Although plaintiffs assert that they are not asking this Court to regulate RF emissions, all of plaintiffs' claims are premised on the notion that the RF emissions emanating from 113–115 University Place are unsafe or dangerous. Entertaining plaintiffs' claims would require us to second guess the FCC's standards and engage in our own form of judicial regulation of RF emissions. Because “allow[ing] state law challenges to the judgment of Congress and the FCC with respect to allowable levels of RF emissions would interfere with the goal of national uniformity in telecommunications policy,”

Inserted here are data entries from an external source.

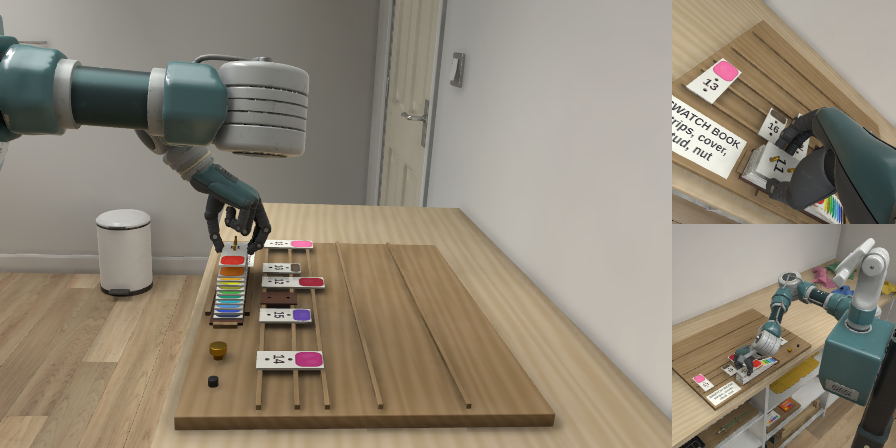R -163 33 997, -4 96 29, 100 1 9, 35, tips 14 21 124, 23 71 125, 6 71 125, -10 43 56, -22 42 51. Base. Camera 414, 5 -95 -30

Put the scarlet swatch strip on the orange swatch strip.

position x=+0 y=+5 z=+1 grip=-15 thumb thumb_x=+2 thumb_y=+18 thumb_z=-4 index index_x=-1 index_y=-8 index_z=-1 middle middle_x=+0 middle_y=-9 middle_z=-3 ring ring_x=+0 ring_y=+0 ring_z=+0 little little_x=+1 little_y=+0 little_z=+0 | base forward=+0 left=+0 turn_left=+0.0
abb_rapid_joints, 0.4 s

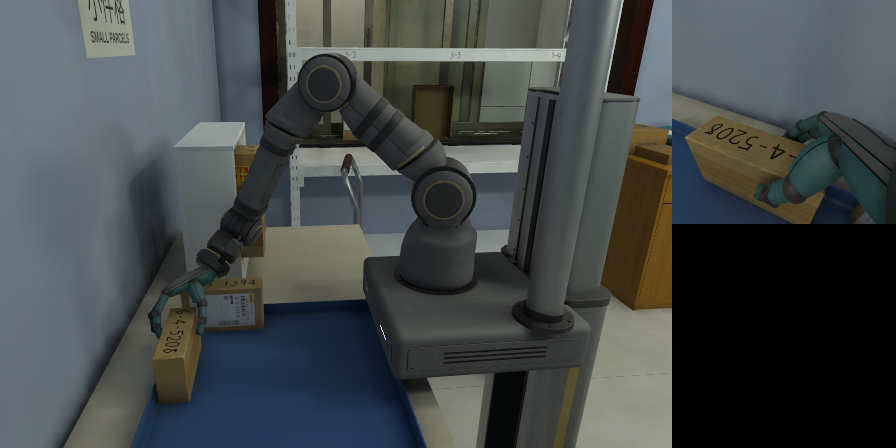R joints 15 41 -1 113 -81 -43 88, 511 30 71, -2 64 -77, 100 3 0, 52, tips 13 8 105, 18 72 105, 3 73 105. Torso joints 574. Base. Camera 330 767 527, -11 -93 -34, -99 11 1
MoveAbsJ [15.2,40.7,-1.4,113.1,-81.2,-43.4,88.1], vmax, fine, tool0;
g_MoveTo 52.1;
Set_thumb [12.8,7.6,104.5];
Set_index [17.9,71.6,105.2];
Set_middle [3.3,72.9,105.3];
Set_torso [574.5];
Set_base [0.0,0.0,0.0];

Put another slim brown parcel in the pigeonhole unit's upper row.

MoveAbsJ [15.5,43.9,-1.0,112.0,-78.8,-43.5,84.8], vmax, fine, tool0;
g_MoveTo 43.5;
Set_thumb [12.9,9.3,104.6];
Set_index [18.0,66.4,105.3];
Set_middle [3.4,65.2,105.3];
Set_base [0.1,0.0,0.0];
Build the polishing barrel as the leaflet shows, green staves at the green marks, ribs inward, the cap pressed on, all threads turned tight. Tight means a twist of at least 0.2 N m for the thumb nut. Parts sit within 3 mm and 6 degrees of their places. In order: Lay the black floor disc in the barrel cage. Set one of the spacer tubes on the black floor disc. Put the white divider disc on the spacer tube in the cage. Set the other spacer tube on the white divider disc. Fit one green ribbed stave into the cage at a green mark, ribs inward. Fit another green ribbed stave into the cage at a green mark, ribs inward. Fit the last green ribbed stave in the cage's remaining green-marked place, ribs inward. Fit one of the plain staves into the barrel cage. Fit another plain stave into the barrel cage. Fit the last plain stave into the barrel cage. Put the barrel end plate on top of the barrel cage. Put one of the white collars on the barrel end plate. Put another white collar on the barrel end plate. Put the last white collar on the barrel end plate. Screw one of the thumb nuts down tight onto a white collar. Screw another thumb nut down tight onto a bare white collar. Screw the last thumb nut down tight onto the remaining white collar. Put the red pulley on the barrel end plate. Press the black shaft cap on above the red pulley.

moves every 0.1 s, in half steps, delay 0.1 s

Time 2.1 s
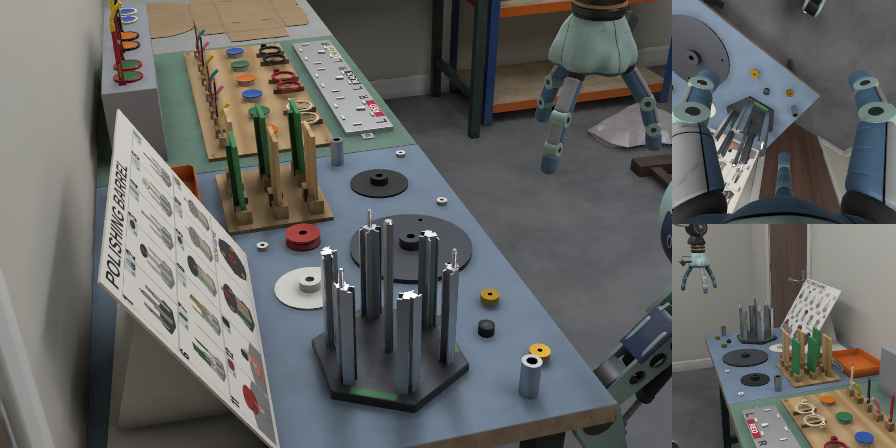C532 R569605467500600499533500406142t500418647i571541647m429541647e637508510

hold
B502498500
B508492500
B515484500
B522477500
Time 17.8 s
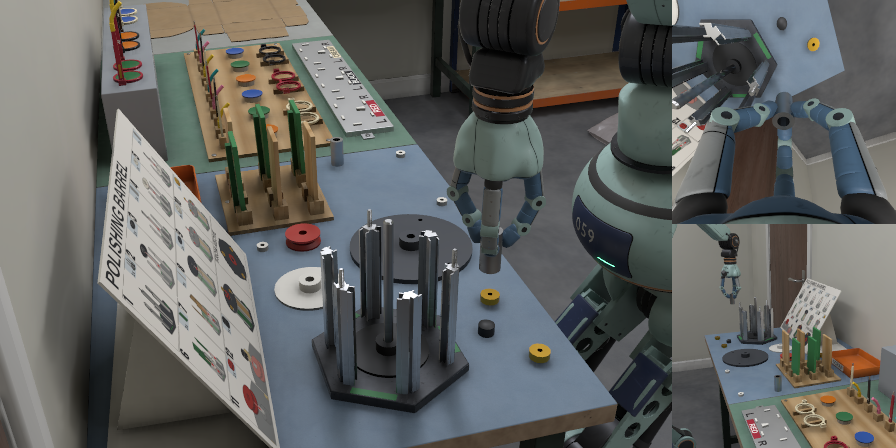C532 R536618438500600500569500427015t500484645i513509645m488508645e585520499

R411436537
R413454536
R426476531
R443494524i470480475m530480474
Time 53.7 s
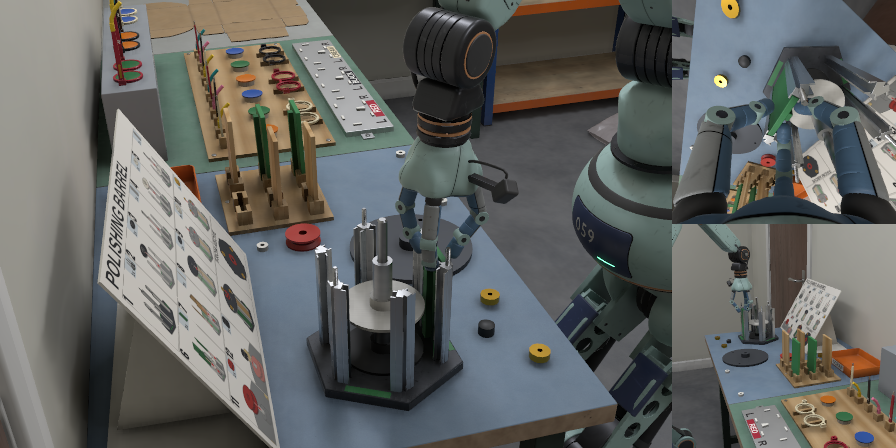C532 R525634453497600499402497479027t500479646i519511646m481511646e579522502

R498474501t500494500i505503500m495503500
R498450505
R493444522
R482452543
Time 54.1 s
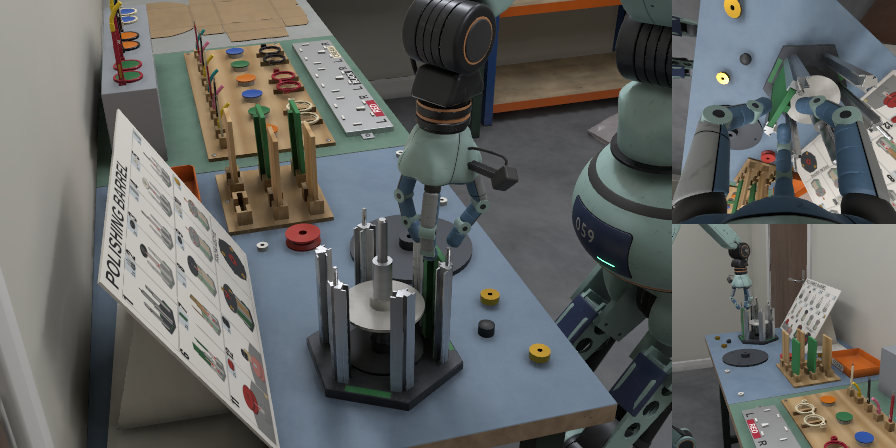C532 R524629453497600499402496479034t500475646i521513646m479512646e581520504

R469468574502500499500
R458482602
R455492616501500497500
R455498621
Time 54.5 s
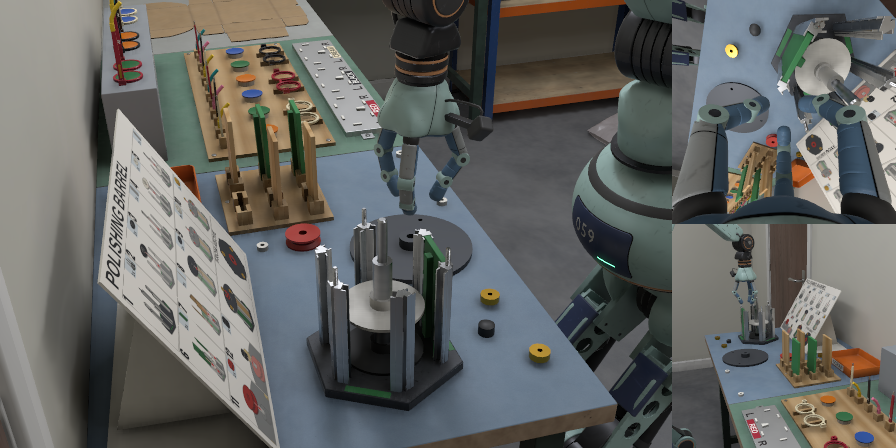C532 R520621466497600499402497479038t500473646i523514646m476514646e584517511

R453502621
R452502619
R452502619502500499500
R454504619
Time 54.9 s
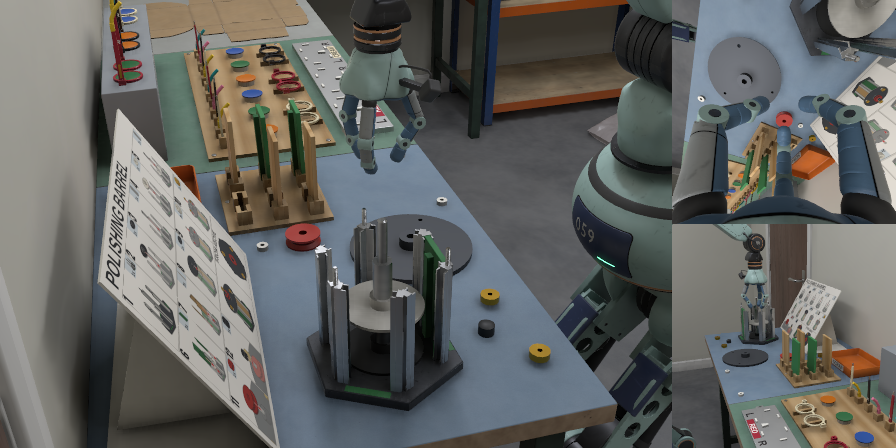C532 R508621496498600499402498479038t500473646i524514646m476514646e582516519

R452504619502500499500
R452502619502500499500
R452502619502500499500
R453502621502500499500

we believe that the presumption against preemption is overcome by the need to preclude the conflict between state and federal law that would arise were we to entertain plaintiff's state law claims. In short, AT & T's cell phone towers are in compliance with FCC regulations and thus not subject to the kind of state regulation that plaintiff seeks. Consequently, we hold that plaintiffs' claims are preempted on the grounds of conflict preemption ( Bennett, 597 F.Supp.2d at 1053; cf. Matter of Procedures For Reviewing Requests For Relief From State & Local Regulations Pursuant To Section 332(c)(7)(B)(v) Of The Communications Act Of 1934, 15 FCCR 22821, 22828 [2000] [“(A) local government may not require a facility to comply with RF emissions or exposure limits that are stricter than those set forth in the Commission's rules, and it may not restrict how a facility authorized by the Commission may operate based on RF emissions”]; Perrin v. Bayville Vil. Bd., 2008 N.Y. Slip Op. 32401(U), *6–7, 2008 WL 4124110).
( Bennett, 597 F.Supp.2d at 1053; accord Jasso, 2007 WL 2221031, *7–8, 2007 U.S. Dist. LEXIS 54866, *26 [“(The) determination (that plaintiffs seek) would undo the FCC's balancing between the need to protect the public and workers from exposure to potentially harmful RF electromagnetic fields and the requirement that the industry be allowed to provide telecommunications services to the public”] [internal quotation marks omitted] ).
Were we not affirming on preemption grounds, we would nonetheless affirm on the ground relied on by the motion court, i.e., failure to join an indispensable party.
Accordingly, the judgment of the Supreme Court, New York County (O. Peter Sherwood, J.), entered July 8, 2011, dismissing the complaint, should be affirmed, without costs. The appeal from the order, same court and Justice, entered March 23, 2011, which granted defendants' motion to dismiss the complaint, should be dismissed, without costs, as subsumed in the appeal from the judgment.
Judgment, Supreme Court, New York County (O. Peter Sherwood, J.), entered July 8, 2011, affirmed, without costs. Appeal from order, same court and Justice, entered March 23, 2011, dismissed, without costs, as subsumed in the appeal from the judgment.